CONTRAST IS ABOUT DIFFERENCE. The way tones or colours differ from one another—that’s contrast. But so, too, is the way lines or shapes differ. You can even have contrasting ideas. When you place a newborn baby in the hands of a grandfather, you create contrast. When you place a small human in a vast building, that is contrast. It’s actually several contrasts, including a contrast of human versus architectural, and small versus large. The degree of success that contrast achieves in drawing our eye and making us pay attention to a photograph comes from the amount of difference between the elements. Yellow contrasted with orange might be a little too subtle to make you look twice, but yellow with blue is a contrast with strong visual mass, so we pay attention to it. If you want to draw attention to an image, or to elements within an image, creating strong contrasts is a good start.

Many of the images I’ve seen as I’ve worked with younger photographers leave me wondering exactly what they want me to be looking at.

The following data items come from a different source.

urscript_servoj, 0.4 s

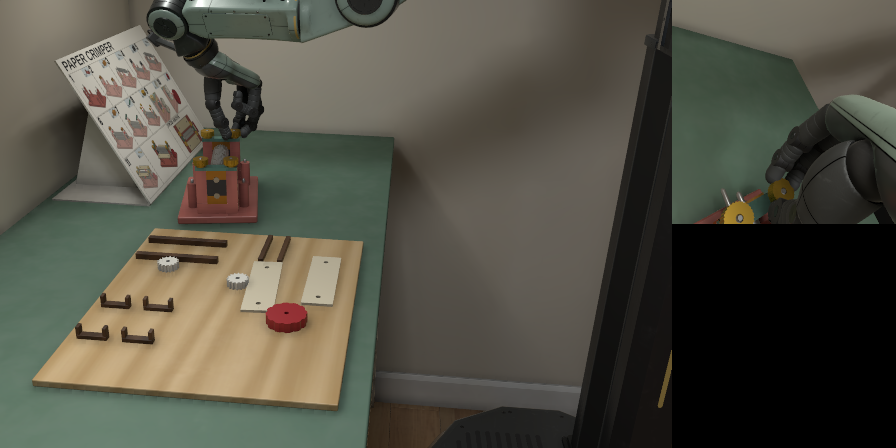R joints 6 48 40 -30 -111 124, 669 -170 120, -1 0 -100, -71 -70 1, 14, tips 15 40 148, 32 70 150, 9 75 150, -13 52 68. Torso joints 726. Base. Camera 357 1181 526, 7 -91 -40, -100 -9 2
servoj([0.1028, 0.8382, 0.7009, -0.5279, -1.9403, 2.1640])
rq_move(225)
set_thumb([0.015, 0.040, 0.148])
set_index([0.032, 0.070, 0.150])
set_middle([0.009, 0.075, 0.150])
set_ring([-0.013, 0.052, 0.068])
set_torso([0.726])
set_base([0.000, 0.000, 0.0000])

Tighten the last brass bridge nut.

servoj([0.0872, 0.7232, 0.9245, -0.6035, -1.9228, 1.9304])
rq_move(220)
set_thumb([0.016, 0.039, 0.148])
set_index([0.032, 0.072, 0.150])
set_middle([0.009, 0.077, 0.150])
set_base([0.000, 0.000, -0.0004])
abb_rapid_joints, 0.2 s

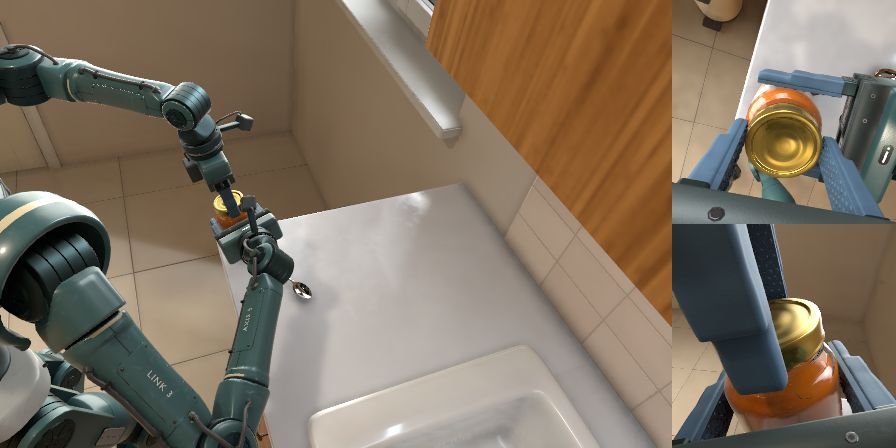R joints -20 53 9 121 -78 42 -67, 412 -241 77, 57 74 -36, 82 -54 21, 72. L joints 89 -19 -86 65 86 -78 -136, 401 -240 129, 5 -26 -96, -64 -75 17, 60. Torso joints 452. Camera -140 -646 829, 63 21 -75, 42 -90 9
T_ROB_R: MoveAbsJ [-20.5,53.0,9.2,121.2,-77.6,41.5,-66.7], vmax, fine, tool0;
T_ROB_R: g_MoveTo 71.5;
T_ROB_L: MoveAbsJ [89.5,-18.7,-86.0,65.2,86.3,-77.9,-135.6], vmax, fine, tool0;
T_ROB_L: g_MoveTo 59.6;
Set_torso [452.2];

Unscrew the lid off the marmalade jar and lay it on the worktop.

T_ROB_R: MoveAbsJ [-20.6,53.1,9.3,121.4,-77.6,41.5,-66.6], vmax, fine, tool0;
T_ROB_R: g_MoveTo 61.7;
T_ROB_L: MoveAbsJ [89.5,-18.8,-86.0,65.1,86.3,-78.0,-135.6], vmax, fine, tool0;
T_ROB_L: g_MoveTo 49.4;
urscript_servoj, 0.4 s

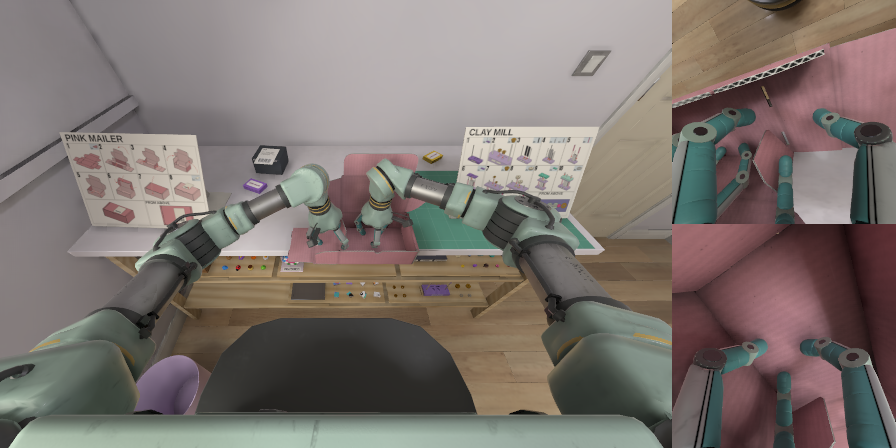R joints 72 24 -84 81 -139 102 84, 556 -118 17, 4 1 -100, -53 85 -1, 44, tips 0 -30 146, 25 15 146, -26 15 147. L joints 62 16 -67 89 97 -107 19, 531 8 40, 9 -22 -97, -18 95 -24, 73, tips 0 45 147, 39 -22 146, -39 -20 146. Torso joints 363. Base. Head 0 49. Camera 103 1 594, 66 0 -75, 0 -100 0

The subject is unclear. A sea of faces in a crowd, everyone wearing the same clothes, the same expression, and looking the same way, won’t likely elicit a response from me. Where do you want me to look? What’s interesting here? But give one of those faces a different expression, or give one person different clothes, and by those contrasts you’ve given me something to consider. Now I know what you’re showing me.

Contrast done well can also help carry the meaning in an image. It can help establish or comment on an idea. Photographers exploring the fine art nude genre have used this to good effect for decades. When you put a light-skinned nude woman among large black rocks or towering cacti, you are pointing out certain qualities of the female form by showing us what it is not. The woman’s skin seems lighter by being surrounded by the dark rocks. It seems softer, her form more sensual, her curves more organic, and in contrast to the cacti, she seems more vulnerable.

Because contrast focuses our attention on difference, it can be used to raise questions and point to incongruences that we find amusing, or heartbreaking. Elliott Erwitt, whom I have long held up as one of my favourite photographers of this century, is a master of using juxtaposition to create something like a visual pun or gag. Naked painters at their easels painting a fully dressed model, for example. An art gallery in which a single woman admires a painting of a fully dressed woman, while a dozen men stand ogling a painting of a naked woman. A small dog dwarfed by the legs of a dog so large we can see nothing but those legs.